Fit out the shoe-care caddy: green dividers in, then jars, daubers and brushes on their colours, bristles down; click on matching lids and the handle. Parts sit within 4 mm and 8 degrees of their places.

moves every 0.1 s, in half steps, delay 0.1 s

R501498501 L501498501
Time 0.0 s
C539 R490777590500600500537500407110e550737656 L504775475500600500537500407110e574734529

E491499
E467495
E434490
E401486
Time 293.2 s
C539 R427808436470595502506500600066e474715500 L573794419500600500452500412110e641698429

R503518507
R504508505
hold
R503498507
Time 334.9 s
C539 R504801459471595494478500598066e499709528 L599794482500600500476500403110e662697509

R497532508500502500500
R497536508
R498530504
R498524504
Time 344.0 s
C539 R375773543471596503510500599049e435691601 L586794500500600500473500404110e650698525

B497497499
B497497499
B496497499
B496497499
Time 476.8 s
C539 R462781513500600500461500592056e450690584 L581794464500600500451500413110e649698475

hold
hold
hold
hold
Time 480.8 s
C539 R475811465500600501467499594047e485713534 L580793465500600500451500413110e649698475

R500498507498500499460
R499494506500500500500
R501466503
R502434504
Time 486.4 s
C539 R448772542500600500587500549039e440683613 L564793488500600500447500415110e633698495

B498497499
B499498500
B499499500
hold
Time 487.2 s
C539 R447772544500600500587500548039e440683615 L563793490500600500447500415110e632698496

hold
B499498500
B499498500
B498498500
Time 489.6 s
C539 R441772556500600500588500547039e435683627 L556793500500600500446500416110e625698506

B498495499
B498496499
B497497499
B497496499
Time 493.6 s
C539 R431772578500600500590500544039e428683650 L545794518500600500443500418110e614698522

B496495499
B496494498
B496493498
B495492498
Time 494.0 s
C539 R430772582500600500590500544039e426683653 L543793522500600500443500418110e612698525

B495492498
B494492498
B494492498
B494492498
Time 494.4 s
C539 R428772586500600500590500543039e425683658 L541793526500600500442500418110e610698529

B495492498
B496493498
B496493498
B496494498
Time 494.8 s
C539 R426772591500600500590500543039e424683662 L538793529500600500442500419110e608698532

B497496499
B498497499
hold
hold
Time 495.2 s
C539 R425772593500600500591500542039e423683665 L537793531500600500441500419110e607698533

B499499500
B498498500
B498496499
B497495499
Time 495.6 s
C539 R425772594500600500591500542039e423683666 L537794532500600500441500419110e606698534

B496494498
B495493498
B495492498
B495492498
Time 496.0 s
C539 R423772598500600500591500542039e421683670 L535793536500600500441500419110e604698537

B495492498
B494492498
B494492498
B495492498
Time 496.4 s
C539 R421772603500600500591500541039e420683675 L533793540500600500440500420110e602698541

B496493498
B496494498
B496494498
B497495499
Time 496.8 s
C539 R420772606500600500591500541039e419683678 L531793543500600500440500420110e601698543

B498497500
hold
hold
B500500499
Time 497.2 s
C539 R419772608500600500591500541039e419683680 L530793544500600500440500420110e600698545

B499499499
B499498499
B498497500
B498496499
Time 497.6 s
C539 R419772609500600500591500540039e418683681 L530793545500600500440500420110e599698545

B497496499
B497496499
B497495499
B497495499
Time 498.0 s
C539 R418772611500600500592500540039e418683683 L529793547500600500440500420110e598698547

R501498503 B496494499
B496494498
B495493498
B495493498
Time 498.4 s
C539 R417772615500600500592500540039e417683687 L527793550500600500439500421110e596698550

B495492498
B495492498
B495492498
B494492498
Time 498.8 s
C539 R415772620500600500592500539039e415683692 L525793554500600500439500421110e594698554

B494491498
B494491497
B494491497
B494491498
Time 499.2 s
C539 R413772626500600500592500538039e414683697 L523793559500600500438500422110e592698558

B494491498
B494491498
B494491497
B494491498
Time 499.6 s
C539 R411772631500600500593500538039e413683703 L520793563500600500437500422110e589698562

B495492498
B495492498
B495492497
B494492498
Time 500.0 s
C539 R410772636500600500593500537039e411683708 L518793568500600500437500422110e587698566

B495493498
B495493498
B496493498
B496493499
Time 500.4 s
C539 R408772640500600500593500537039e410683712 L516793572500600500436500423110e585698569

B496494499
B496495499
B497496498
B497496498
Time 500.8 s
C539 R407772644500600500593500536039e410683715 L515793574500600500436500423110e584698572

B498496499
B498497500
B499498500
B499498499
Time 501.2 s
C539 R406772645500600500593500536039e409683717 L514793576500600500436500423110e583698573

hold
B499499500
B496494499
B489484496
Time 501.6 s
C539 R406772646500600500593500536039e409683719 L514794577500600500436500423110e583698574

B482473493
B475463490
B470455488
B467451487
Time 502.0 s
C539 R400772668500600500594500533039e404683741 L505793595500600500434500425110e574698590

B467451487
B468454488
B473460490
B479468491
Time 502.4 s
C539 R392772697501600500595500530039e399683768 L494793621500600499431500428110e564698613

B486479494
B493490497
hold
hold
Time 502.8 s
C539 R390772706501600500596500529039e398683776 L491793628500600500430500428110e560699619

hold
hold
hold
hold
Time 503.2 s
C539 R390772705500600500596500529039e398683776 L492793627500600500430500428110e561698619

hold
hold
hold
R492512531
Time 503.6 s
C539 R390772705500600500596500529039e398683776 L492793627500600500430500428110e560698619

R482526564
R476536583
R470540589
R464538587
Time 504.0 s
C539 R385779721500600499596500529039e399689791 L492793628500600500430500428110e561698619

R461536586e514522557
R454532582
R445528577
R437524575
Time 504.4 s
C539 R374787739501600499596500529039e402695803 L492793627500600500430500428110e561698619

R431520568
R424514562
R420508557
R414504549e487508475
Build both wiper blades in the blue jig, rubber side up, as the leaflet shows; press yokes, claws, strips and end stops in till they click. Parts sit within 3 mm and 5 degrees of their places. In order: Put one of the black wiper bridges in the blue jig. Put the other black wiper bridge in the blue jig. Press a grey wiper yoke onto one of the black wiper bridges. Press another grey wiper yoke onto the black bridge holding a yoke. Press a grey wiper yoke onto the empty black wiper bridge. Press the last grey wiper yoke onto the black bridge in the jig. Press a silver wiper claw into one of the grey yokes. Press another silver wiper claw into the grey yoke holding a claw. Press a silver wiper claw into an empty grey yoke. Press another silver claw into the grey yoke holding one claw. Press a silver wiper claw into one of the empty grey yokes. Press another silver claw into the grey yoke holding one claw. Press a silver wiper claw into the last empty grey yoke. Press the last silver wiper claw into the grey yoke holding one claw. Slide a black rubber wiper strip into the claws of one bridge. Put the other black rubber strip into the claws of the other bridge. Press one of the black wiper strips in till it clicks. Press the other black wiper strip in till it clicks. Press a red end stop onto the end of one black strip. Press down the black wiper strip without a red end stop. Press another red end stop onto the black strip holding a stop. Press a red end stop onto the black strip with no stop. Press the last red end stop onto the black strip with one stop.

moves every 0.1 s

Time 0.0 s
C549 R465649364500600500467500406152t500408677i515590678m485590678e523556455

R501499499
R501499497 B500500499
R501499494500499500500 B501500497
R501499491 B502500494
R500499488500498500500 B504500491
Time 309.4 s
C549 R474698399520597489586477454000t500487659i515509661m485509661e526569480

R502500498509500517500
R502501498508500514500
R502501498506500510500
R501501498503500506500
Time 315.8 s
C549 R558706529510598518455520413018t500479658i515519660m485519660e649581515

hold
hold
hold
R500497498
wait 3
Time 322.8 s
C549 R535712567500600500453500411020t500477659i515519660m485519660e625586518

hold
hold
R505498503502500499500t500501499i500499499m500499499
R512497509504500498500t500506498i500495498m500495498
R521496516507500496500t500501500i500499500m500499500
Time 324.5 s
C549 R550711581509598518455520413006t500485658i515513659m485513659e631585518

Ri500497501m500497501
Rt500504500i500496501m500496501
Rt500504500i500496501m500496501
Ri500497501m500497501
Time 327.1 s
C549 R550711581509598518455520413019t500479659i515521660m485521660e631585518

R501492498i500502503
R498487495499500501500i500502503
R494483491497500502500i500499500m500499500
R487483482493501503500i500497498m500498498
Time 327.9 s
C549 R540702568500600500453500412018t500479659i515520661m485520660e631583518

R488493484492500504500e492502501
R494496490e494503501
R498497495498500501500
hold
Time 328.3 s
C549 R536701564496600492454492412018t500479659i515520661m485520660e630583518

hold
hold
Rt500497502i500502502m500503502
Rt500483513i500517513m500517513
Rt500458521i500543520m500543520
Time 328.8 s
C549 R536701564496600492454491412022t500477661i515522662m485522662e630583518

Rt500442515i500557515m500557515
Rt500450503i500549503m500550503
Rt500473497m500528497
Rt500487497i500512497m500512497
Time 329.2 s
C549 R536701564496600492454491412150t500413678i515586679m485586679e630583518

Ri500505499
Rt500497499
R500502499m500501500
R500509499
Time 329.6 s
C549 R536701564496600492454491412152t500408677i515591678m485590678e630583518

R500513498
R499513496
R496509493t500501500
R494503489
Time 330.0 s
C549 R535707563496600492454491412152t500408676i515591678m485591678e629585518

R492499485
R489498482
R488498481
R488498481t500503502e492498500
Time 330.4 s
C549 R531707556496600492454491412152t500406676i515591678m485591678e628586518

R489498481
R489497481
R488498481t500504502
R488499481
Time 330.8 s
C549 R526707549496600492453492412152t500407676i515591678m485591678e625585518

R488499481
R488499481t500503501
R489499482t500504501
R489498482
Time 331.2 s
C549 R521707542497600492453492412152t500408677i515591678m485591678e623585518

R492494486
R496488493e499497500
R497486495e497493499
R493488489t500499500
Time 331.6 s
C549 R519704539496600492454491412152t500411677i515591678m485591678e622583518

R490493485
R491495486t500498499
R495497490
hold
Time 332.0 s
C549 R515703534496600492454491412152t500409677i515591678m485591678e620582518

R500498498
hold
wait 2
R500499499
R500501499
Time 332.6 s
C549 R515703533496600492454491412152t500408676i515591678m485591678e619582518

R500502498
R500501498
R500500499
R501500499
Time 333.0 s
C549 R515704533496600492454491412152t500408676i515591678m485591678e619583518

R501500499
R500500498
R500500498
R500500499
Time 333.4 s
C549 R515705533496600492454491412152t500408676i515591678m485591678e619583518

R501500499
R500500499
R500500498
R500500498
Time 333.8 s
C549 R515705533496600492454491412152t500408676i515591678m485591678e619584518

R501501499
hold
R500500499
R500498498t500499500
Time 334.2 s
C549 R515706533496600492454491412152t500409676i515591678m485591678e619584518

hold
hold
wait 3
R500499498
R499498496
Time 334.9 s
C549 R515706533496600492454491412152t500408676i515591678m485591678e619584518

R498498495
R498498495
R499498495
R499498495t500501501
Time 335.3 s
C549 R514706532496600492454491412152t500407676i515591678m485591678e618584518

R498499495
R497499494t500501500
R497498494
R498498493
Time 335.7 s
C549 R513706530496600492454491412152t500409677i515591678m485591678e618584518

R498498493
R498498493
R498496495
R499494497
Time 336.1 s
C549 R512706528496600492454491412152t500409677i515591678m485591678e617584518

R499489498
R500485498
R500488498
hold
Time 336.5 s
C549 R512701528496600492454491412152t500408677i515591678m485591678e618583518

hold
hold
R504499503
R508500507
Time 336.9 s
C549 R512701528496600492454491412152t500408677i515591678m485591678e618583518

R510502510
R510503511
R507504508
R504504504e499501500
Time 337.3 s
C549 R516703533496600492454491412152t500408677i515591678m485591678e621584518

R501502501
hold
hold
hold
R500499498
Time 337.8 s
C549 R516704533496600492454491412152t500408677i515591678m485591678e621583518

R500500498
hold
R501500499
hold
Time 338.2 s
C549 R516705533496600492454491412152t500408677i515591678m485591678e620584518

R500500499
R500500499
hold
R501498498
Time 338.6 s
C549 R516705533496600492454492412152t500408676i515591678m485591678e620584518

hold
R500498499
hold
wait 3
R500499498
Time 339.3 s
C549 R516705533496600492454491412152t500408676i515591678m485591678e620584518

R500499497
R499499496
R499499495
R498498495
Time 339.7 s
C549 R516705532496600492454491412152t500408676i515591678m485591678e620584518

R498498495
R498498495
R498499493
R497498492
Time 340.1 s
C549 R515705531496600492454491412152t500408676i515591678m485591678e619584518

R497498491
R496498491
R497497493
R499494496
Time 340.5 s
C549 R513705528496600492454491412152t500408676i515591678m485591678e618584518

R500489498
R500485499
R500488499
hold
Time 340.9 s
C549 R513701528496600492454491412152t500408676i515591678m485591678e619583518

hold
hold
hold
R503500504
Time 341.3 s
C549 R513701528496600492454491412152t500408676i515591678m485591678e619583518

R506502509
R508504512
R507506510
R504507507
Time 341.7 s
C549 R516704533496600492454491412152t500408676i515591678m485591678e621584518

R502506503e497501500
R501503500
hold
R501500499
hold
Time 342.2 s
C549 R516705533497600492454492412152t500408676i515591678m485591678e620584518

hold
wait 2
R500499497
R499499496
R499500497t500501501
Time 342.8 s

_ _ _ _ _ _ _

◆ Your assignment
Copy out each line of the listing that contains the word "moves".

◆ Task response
moves every 0.1 s, in half steps, delay 0.1 s
moves every 0.1 s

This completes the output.